The traditional distinction between software and hardware was that software
was easily changeable and therefore "soft," whereas hardware was captured on
a physical medium like a chip, was hard to change, and was therefore "hard."
This traditional distinction seems to be breaking down today. Software
delivered via the internet is clearly "soft" in the traditional sense, but
software delivered via CD or DVD is hardly "soft" in the sense of being
"easy to change."
We now commonly see software being delivered on EPROMs; the Electronic
Control Module that controls my car’s fuel injection is an example. I can
take my car to my dealer to have the chip reprogrammed, so in some sense the
program on the chip is soft, but is it software? Should the chip developers
be using software engineering?
Computer chip designers are now doing much of their chip development using
software-engineering-like tools. Only at the last minute is the code
committed to silicon. Do we really think that committing code to a CD ROM
makes it software but committing it to a silicon wafer makes it hardware?
Have we arrived at a point where even computer hardware is really software?
If software and hardware are totally different, then electrical engineers
designing computer chips don’t need to know about software engineering.
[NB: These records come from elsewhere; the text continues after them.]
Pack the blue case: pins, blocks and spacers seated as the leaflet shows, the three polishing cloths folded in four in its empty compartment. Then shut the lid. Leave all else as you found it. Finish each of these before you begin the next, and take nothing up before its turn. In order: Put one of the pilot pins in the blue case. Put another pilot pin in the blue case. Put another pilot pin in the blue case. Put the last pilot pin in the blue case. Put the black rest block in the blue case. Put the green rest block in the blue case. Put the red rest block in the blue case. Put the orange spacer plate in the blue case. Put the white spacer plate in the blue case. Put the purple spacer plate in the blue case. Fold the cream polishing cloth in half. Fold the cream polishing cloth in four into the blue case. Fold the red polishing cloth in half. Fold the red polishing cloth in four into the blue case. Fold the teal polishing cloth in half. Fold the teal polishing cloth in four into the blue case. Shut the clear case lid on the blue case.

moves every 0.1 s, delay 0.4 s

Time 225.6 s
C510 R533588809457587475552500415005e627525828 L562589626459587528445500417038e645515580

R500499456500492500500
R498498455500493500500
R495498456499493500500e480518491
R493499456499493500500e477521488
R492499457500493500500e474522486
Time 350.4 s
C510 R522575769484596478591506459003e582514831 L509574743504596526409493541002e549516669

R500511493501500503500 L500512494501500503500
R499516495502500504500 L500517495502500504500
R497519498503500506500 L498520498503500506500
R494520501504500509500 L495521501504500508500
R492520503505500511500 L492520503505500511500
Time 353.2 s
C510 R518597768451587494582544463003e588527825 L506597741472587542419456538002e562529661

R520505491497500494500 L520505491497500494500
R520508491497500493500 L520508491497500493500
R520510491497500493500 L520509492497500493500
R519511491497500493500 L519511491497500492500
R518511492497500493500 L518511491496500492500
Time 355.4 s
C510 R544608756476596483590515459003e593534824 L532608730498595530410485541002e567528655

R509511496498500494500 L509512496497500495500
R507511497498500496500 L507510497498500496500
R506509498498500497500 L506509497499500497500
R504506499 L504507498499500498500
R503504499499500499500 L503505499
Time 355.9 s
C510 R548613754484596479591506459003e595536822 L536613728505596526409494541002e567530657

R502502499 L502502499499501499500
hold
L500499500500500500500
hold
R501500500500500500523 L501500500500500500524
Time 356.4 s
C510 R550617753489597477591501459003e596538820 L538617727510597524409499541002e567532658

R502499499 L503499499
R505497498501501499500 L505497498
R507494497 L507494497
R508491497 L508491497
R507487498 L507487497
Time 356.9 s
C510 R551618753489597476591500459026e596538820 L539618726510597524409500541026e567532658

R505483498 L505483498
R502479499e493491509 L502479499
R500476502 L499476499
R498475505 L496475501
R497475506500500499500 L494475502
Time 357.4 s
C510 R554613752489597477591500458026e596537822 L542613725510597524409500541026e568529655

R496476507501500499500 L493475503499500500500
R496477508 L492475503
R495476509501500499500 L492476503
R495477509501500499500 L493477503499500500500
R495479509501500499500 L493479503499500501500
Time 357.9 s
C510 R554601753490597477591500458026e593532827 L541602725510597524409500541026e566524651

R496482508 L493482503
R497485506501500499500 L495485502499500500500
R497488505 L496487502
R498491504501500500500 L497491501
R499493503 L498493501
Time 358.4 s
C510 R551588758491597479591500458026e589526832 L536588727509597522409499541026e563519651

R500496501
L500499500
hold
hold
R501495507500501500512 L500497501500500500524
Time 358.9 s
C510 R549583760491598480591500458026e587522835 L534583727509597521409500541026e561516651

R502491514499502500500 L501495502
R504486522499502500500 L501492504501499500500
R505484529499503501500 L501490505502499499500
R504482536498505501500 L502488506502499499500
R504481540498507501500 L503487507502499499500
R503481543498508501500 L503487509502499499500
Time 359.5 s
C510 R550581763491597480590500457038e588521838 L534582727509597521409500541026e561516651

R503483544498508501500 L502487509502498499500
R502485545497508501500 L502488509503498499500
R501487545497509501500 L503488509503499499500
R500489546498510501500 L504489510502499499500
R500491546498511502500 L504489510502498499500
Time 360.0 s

But
if modern chip design involves a significant amount of programming, then
perhaps electrical engineers should know something about software
engineering. Should computer hardware be designed using software
Throw a few other disciplines into the mix such as web programming and
games development, and I think there is a fundamental question lurking here:
What is Software? This question is important because it leads into a second
question, What is software engineering today, and who needs it?
Wolfgang Strigel: There is no doubt that the distinction between
software and hardware has become blurred. When the term software was coined,
there was a clearer distinction, or nobody cared because it sounded good and
made intuitive sense. I don’t think either that it is important that
software is modifiable (or "soft" once it is completed). Software does not
change its nature by being turned into something "hard" or unmodifiable.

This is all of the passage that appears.